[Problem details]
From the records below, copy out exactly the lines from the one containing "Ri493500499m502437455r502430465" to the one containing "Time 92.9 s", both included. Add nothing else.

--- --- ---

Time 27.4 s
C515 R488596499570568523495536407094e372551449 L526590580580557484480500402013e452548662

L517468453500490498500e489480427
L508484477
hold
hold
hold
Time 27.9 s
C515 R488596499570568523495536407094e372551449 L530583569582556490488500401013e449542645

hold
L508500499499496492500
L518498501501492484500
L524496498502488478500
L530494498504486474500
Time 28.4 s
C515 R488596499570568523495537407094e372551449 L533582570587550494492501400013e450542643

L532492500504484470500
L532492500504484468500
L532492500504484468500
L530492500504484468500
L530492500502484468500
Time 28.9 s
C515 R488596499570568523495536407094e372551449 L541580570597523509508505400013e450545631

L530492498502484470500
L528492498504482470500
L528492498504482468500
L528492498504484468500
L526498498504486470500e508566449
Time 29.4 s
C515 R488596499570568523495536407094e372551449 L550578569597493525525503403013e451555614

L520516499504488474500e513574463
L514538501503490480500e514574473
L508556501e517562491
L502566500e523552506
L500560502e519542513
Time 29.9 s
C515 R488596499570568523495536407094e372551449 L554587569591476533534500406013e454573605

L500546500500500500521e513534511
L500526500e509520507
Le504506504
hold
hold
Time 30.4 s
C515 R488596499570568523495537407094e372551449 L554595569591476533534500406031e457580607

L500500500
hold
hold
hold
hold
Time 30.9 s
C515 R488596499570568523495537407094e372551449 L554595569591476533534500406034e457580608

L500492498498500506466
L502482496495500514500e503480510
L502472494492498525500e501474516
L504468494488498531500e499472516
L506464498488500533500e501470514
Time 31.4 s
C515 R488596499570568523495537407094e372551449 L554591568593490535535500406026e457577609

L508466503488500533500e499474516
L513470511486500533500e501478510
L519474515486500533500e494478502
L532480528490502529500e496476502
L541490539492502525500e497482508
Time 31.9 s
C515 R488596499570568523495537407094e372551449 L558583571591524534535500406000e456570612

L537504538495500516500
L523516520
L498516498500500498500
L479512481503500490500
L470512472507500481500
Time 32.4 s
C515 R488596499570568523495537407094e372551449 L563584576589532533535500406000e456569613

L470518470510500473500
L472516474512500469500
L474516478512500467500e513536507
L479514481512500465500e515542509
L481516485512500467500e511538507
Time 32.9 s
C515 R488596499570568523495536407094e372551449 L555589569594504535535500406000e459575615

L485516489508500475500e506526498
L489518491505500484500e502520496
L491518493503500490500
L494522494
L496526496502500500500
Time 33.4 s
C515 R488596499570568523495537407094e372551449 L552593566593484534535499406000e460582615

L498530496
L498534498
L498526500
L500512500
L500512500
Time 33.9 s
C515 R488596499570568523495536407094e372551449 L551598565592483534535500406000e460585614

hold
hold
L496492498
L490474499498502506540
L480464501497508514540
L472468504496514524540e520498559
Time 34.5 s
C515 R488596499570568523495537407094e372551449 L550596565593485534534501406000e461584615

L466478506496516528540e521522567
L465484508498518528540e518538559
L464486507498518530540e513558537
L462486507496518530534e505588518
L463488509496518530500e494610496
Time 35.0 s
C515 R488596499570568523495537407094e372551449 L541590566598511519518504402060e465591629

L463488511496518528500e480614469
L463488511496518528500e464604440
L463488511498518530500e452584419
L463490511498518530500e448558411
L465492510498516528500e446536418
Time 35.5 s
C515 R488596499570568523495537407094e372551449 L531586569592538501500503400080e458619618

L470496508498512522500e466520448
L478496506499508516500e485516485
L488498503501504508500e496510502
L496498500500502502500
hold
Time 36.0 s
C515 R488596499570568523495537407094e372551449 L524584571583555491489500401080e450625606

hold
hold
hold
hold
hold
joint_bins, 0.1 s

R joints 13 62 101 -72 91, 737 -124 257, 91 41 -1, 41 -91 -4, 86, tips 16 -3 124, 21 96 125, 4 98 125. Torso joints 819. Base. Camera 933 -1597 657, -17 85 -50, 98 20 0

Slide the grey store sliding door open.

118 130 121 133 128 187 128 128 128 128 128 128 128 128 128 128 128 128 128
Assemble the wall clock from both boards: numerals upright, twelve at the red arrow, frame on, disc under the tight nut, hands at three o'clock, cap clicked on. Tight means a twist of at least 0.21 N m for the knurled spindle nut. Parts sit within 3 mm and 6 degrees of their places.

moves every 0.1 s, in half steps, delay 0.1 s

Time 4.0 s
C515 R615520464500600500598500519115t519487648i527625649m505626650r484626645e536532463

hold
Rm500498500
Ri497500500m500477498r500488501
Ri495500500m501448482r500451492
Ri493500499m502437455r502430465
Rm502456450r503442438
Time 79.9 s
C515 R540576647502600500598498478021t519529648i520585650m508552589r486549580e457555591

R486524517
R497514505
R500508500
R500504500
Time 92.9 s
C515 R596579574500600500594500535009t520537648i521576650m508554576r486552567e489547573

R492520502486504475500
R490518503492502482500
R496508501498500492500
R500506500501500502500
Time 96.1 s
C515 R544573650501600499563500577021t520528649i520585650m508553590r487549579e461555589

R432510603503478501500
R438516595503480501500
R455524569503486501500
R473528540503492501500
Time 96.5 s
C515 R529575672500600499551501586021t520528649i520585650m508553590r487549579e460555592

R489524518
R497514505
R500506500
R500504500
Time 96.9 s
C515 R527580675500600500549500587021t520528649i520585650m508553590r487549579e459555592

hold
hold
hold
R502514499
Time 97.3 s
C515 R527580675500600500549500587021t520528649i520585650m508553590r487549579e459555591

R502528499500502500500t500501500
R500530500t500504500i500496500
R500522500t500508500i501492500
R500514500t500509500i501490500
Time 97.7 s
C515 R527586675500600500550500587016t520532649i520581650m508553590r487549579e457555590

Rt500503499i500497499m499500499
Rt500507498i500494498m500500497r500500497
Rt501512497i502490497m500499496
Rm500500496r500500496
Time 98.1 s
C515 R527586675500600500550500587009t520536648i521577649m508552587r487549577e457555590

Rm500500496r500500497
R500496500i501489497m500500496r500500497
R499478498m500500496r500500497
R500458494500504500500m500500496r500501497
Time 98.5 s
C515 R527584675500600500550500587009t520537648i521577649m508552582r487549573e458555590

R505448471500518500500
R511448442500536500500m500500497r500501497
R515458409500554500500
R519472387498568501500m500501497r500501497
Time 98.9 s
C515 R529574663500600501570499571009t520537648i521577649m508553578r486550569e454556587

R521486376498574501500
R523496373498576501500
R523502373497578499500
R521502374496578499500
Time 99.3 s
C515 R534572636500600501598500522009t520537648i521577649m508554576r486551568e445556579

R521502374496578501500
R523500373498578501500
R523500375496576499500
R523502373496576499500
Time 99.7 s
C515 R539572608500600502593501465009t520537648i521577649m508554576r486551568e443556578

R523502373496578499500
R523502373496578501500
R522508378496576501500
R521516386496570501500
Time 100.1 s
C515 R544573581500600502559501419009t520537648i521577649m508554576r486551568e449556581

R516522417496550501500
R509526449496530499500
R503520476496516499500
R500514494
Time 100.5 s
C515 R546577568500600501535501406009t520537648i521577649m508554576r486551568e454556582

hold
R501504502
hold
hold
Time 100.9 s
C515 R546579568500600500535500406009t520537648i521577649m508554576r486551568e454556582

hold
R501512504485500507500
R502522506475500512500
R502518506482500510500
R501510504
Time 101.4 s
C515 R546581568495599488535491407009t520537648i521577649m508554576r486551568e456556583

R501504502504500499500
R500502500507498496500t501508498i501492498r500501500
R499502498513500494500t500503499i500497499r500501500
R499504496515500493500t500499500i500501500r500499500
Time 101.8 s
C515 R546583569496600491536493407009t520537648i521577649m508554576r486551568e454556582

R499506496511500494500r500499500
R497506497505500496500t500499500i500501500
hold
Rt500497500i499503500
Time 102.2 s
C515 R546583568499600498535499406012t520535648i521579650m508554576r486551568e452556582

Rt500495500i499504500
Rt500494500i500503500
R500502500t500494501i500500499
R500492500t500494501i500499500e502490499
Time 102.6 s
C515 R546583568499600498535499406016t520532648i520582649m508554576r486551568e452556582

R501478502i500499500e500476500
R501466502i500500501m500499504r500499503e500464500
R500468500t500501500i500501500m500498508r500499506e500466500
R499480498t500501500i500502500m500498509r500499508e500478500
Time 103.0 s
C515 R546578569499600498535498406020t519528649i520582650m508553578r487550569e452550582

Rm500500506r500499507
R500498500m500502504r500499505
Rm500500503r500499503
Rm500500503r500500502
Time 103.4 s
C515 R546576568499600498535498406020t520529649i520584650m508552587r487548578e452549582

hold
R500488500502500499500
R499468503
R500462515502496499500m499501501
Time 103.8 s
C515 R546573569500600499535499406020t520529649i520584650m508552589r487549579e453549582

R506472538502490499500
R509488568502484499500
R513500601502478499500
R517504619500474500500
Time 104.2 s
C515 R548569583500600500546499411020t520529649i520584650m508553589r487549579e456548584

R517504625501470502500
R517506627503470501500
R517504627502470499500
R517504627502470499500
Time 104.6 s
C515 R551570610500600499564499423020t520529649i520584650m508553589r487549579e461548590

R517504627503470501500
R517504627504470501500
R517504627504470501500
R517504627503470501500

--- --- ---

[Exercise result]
Ri493500499m502437455r502430465
Rm502456450r503442438
Time 79.9 s
C515 R540576647502600500598498478021t519529648i520585650m508552589r486549580e457555591

R486524517
R497514505
R500508500
R500504500
Time 92.9 s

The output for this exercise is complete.